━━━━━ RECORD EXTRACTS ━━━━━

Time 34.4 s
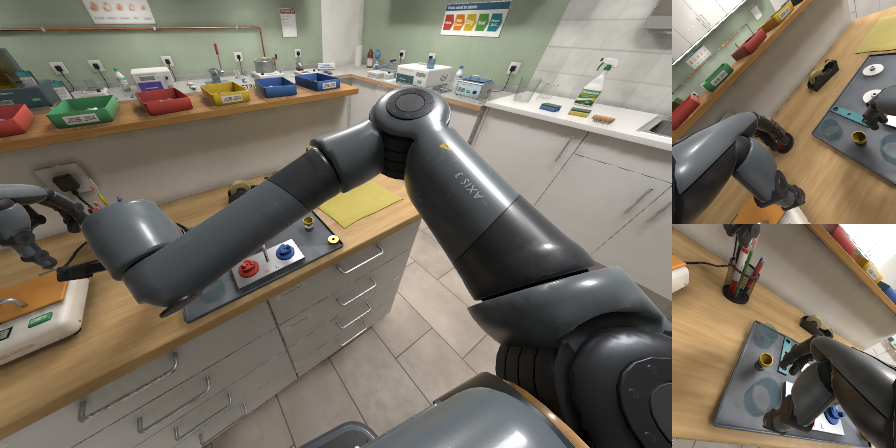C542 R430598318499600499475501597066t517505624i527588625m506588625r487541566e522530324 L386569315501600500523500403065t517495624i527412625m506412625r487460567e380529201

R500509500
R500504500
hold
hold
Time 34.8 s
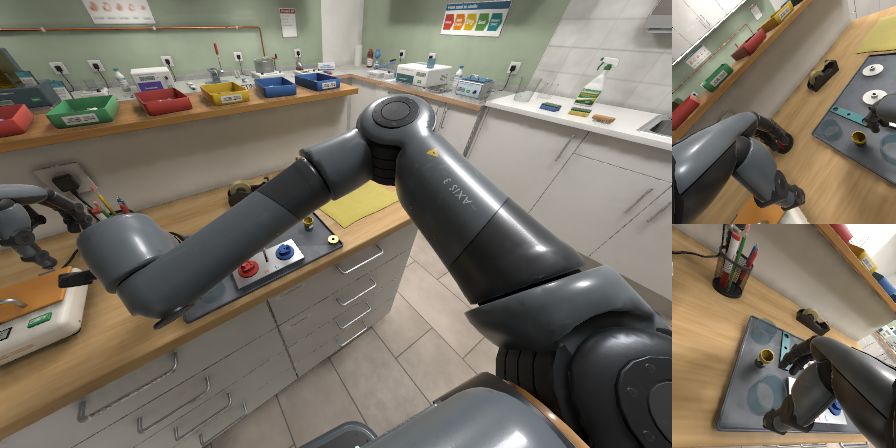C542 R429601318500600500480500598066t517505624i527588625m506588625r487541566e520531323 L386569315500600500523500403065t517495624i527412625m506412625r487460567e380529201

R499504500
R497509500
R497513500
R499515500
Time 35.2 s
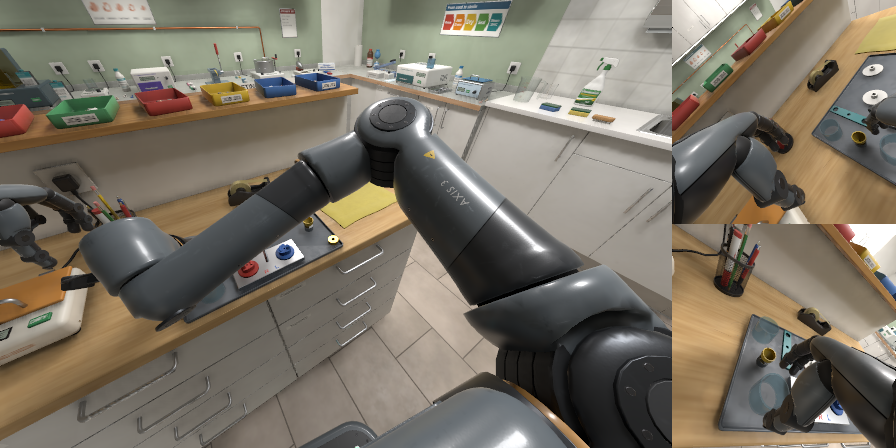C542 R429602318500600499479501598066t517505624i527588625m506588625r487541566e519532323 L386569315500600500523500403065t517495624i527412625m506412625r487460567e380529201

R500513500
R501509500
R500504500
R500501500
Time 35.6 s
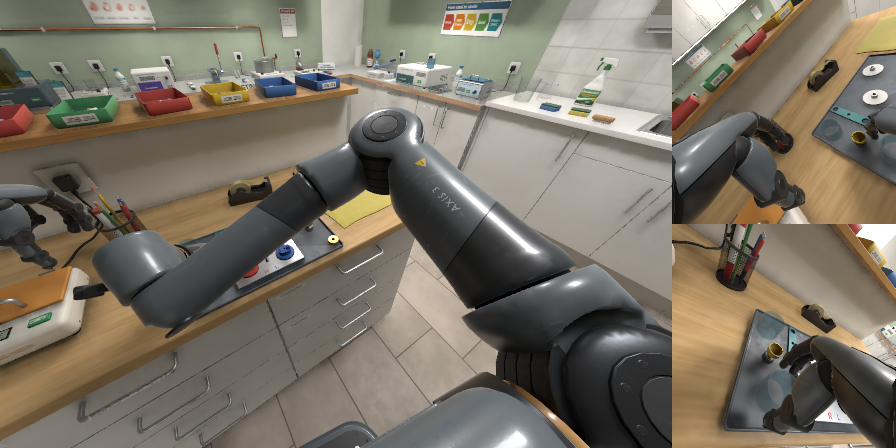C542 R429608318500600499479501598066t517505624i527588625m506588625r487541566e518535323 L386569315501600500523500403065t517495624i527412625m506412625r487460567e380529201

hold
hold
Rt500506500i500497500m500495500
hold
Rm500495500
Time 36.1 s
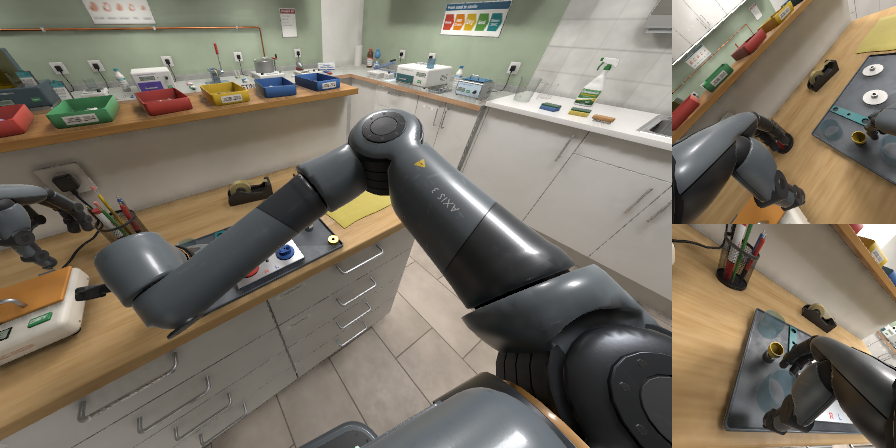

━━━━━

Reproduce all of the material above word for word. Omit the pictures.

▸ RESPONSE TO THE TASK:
Time 34.4 s
C542 R430598318499600499475501597066t517505624i527588625m506588625r487541566e522530324 L386569315501600500523500403065t517495624i527412625m506412625r487460567e380529201

R500509500
R500504500
hold
hold
Time 34.8 s
C542 R429601318500600500480500598066t517505624i527588625m506588625r487541566e520531323 L386569315500600500523500403065t517495624i527412625m506412625r487460567e380529201

R499504500
R497509500
R497513500
R499515500
Time 35.2 s
C542 R429602318500600499479501598066t517505624i527588625m506588625r487541566e519532323 L386569315500600500523500403065t517495624i527412625m506412625r487460567e380529201

R500513500
R501509500
R500504500
R500501500
Time 35.6 s
C542 R429608318500600499479501598066t517505624i527588625m506588625r487541566e518535323 L386569315501600500523500403065t517495624i527412625m506412625r487460567e380529201

hold
hold
Rt500506500i500497500m500495500
hold
Rm500495500
Time 36.1 s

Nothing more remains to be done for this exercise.